魅力的なウェビナー資料の作り方・構成をテンプレートを用いて分かりやすく解説!

昨今、BtoB企業がリード獲得・ナーチャリングを目的としてウェビナーを開催するケースが増加しました。

ウェビナーの運営を担当している方の中には、「わかりやすい資料を作成し、内容の理解を促進したい」「アンケート回答特典として魅力的な資料を作りたい」「資料に注目を集め、ながら見や視聴離脱を防ぎたい」などと、効果的な「資料(スライド)」の作成方法を探っている方も多いのではないでしょうか。実際に、株式会社キャスターが2021年に発表した調査データによると、調査対象の全国の経営者・会社員 172名のうち、68.6%がウェビナーの資料作成に課題を感じていると判明しています。
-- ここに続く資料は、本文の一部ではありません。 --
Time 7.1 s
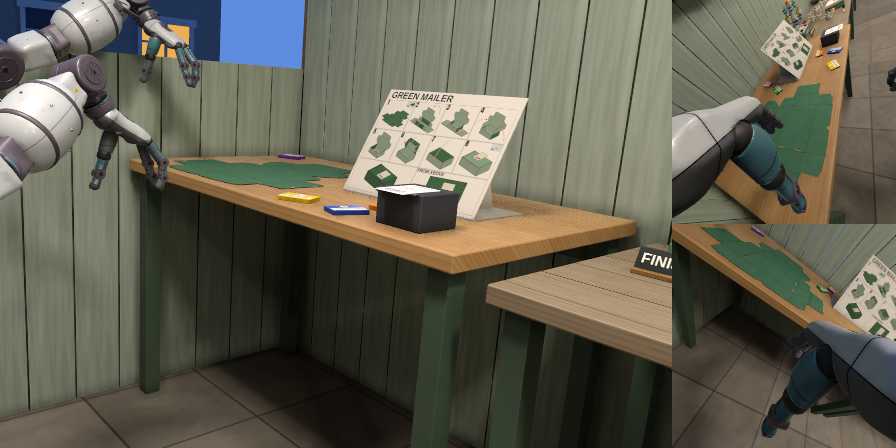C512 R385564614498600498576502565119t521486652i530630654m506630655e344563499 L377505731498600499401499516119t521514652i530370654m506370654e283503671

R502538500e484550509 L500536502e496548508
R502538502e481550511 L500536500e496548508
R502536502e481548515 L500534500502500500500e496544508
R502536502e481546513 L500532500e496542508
今回は、ウェビナーの運営を担当しているBtoB企業のマーケティング担当者に向けて、ウェビナー資料の基本構成や作成のポイントを解説します。「魅力的なウェビナー資料の作成方法がわからない」とお悩みの方は、ぜひ参考にしてください。 

ウェビナー企画・運営完全ガイド_900_280

ウェビナー資料(スライド)の役割とは?  

ウェビナーは「Web」と「セミナー」を組み合わせた造語で、インターネット回線を通じてオンラインで行うセミナーを指します。ウェビナーでは、「オフラインセミナーではアプローチできない層を集客できる」「既存リードへのナーチャリングにも活用しやすい」というメリットがあります。
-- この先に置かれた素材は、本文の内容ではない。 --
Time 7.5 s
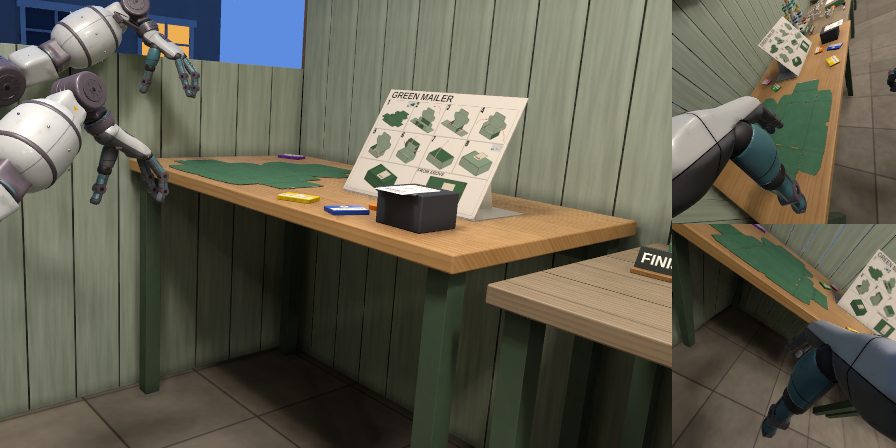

ウェビナ―では、講演内容をより理解してもらいやすくするために、PowerPointやGoogleスライドなどで作成した資料を用いて、参加者に提示するのが一般的です。

ウェビナーで資料を表示すれば、ウェビナ―の内容が参加者の記憶に残りやすくなります。ある研究では、講義の3 日後、ユーザーは書き言葉または話し言葉の情報を10~20%しか保持していなかったのに比べ、視覚情報のほぼ65%を保持していたことがわかりました。「データや概念を視覚的に表現するグラフや図表」「講演内容の要点」をビジュアル化することで、参加者に、より強い印象を残すことができるでしょう。

または、アンケートの回答率アップにも活用できます。「アンケートに回答するとウェビナーのスライドや追加資料へのアクセスができる」といった特典を設けることで、アンケート回答率の向上も期待できます。
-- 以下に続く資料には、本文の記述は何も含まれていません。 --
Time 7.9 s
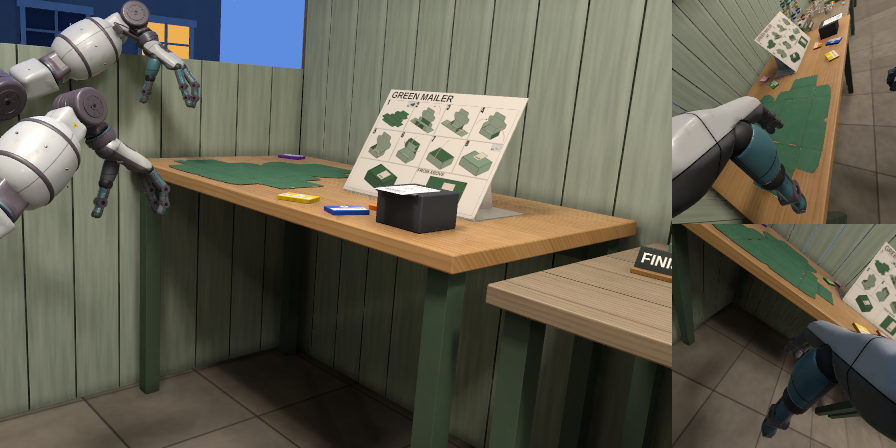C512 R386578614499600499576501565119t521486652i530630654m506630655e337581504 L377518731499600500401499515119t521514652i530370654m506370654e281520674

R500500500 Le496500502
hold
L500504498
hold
「ウェビナーの資料」と「オフラインセミナーの資料」の違い 

ウェビナーとオフラインセミナーで使用する資料は、それぞれ異なる形式で提供されるため、配布方法や使用用途にも以下のような違いがあります。

ウェビナーとオフラインセミナーで使用する資料は、それぞれ異なる特性を持っているため、注意すべき点もあります。

例えば、参加者に資料を送付したい場合、ウェビナーでは「ファイル容量が大きすぎて、参加者がなかなかダウンロードできない」「参加者側の環境でファイルを開くと、文字化けが起こる」などの可能性が考えられます。ウェビナーで配布する資料は「デジタル媒体のものである」と念頭に置き、送付する際には対策しましょう。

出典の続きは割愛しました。